県が管理するメイプル通り(国道299号)は、道路占用の許可を得て2基設置。

特徴的な取組として公共施設や民地などへ設置を進めている西川材を利用した「はしらベンチ」は、市役所、市民会館、図書館などの公共施設は19基、民地には、主に中心市街地を中心に、道路に面する民地側に21基が設置されている。

本市のベンチの設置状況、さらには特徴的な取組としてはしらベンチの設置状況についても分かりました。

【質問】

これがいかに特徴的な取り組みであるか、仕組みをご存知でない方もおられますので、はしらベンチがどのようなものか、詳細をおうかがいします。

【答弁概要】

はしらベンチは、西川バウム合同会社様が、平成30年に開発・商品化したもの。

通常、製材所で挽かれた柱や梁材は、数か月天然乾燥される。
この乾燥させる場所をまちなかに移動し、家をつくる材料のサイズや、香り、手触りなどを感じていただこうとベンチにしたものが「はしらベンチ」。

ベンチの座面がいわゆる「はしら材」で、飯能市森林認証材の間伐材を使用。
はしら材は、乾燥過程であることから、実際に柱材が乾燥する期間として6か月程度を目安に定期的に入替する。

交換されたはしら材は、公園などの遊歩道や、ウッドデッキ、ストーブの薪、チップなど、2次利用、3次利用し、最終的には土に還すことを目的としている。
そのため、はしら材については、塗料や防腐剤などは一切使用していない。

主に使用している角材は、130~150mmの杉又は桧材で、樹齢は50~70年程度。

ベンチの資材の準備や運搬、設置、入替作業には、飯能市シルバー人材センターを活用など、高齢者の雇用機会の創出にも寄与している。

購入とレンタルがあり、レンタルの場合は、座面のはしら材を6か月に1度新しい木材に入替する。

はしら材を乾燥させる過程をベンチとして活用して、2次3次と活用し、土に還す。
この取り組みについては、市でも令和元年度から予算化され、今年度は300万ほど計上されています。

木材の利活用としてとても時代に即した素敵な取り組みで、環境にも座る人にも優しく、木のぬくもりにも触れられる。

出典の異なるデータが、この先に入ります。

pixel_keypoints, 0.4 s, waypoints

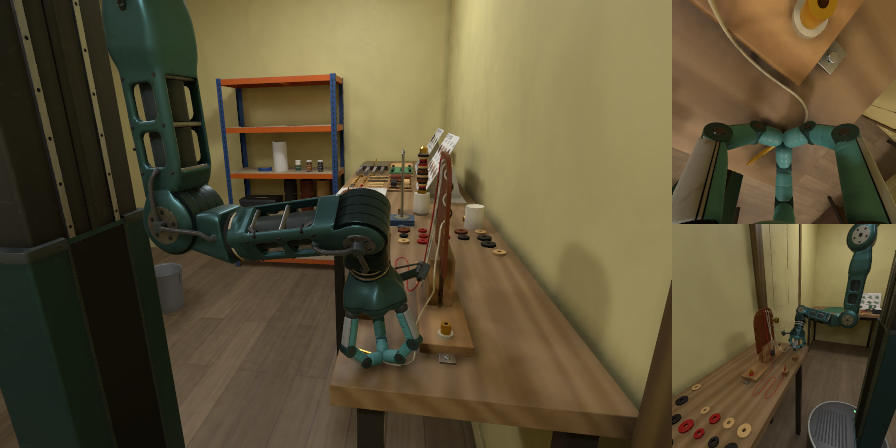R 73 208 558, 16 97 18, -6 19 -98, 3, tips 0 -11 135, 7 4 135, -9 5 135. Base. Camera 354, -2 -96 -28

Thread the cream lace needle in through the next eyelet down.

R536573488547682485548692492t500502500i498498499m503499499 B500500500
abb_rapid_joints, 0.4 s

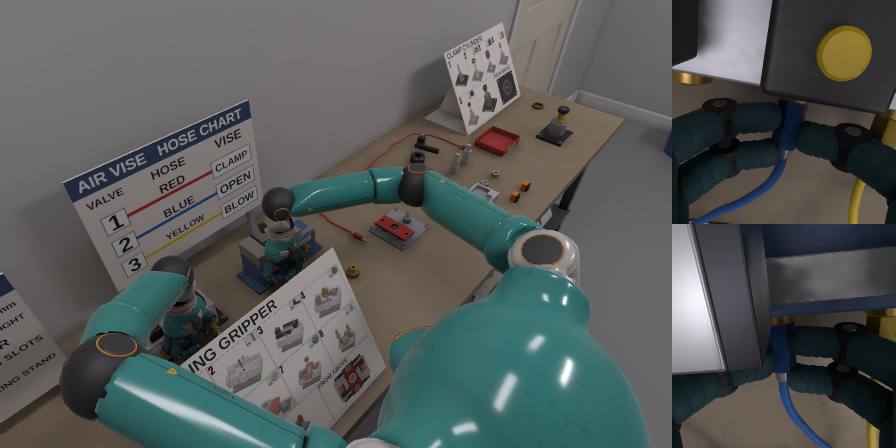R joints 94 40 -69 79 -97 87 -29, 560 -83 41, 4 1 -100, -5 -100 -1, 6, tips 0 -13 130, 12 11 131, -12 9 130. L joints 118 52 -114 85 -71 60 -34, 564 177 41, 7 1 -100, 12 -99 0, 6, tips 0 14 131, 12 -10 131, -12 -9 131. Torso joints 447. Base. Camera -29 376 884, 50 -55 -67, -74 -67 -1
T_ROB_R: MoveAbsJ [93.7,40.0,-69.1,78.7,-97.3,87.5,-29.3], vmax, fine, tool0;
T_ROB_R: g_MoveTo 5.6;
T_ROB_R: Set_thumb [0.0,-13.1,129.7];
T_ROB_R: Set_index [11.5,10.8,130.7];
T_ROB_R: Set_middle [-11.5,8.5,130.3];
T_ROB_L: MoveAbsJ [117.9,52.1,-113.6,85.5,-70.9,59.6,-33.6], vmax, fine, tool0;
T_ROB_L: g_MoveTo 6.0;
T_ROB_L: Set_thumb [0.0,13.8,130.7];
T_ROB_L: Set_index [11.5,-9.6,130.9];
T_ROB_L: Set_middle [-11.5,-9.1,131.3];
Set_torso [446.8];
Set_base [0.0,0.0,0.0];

これがどんどん増えたら、休む場所もできてよいですが、予算は限られており、ただ設置数を増やすというものではないところです。

【質問】

この取り組みの目的、現在までの主な成果、今後の展開については。

【答弁概要】

西川材に直接触れ、香りを感じられ、またベンチという手軽に誰でも利用できるものであることから、飯能市森林認証材や西川材を知っていただくための普及啓発に効果的であると考え、令和元年度から5年度までの5年間で市内公共施設を中心に100基設置することを目標に取組をしているところ。

令和元年度は18か所に30基、令和2年度は元年度設置したもののほかに新に3か所に5基、令和3年度は新に14か所25基設置し、令和3年度末で、35か所に60基設置。

そして、今年度新に40設置する計画で、目標年度を1年前倒しで、100基設置することとなる。

設置場所について、初年度である令和元年度は、市役所を始めとする市の公的・公共施設や、市内の商業施設等に設置したが、令和2年度以降は、飯能市内の集客施設のほか、市外への発信を目的に、さいたま市役所や所沢市役所、ウエスタ川越などへの設置も進めている。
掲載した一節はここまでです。